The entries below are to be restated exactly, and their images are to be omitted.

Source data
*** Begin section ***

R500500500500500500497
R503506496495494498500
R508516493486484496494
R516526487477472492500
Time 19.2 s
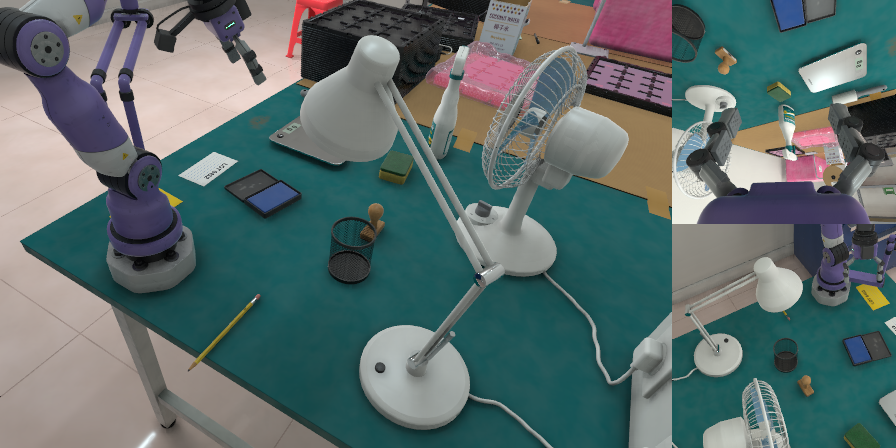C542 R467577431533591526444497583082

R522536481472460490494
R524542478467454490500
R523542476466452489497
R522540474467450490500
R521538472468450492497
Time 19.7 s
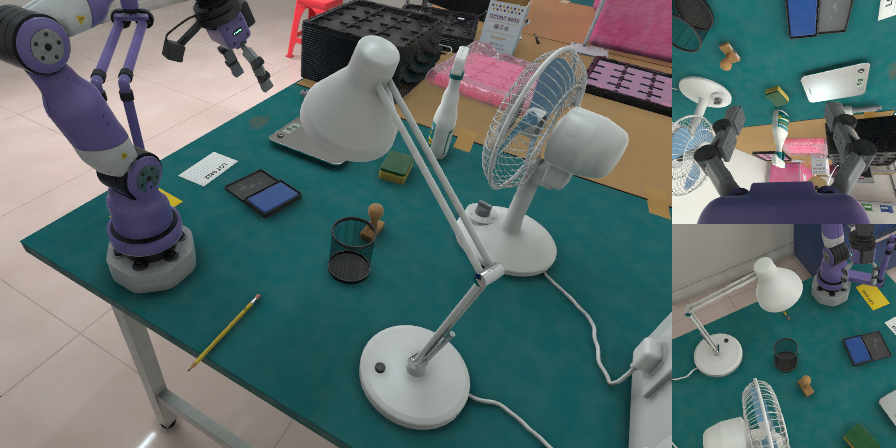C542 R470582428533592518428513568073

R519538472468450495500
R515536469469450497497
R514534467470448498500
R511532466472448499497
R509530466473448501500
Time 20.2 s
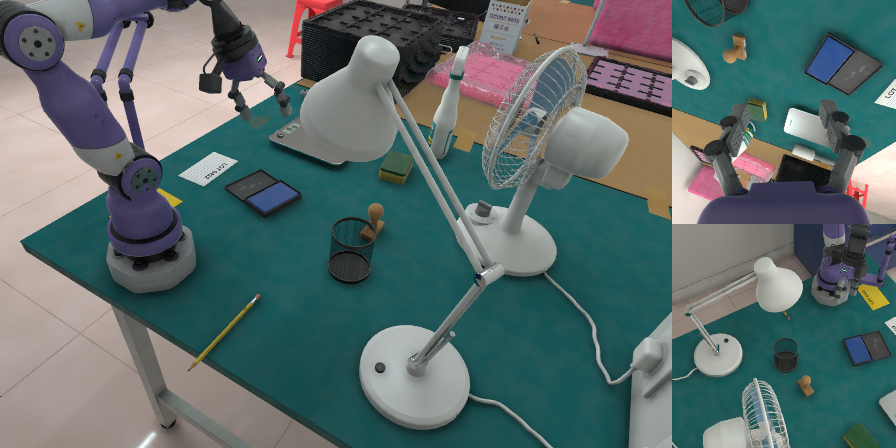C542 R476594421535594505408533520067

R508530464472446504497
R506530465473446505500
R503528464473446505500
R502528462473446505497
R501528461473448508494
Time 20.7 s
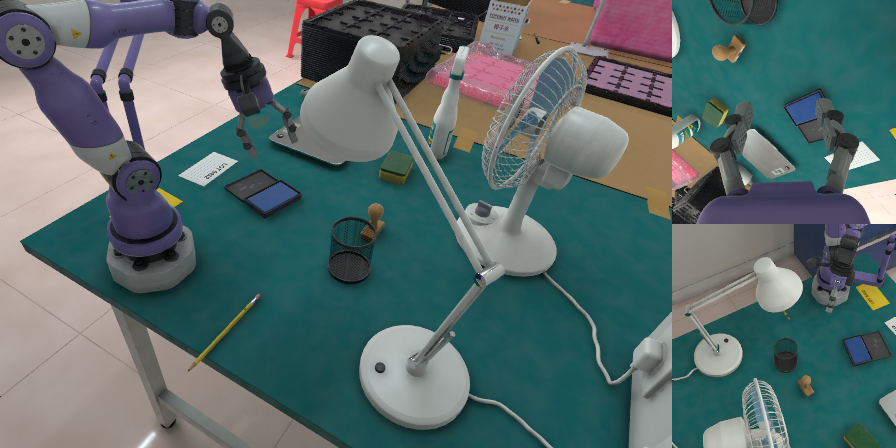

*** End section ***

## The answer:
R500500500500500500497
R503506496495494498500
R508516493486484496494
R516526487477472492500
Time 19.2 s
C542 R467577431533591526444497583082

R522536481472460490494
R524542478467454490500
R523542476466452489497
R522540474467450490500
R521538472468450492497
Time 19.7 s
C542 R470582428533592518428513568073

R519538472468450495500
R515536469469450497497
R514534467470448498500
R511532466472448499497
R509530466473448501500
Time 20.2 s
C542 R476594421535594505408533520067

R508530464472446504497
R506530465473446505500
R503528464473446505500
R502528462473446505497
R501528461473448508494
Time 20.7 s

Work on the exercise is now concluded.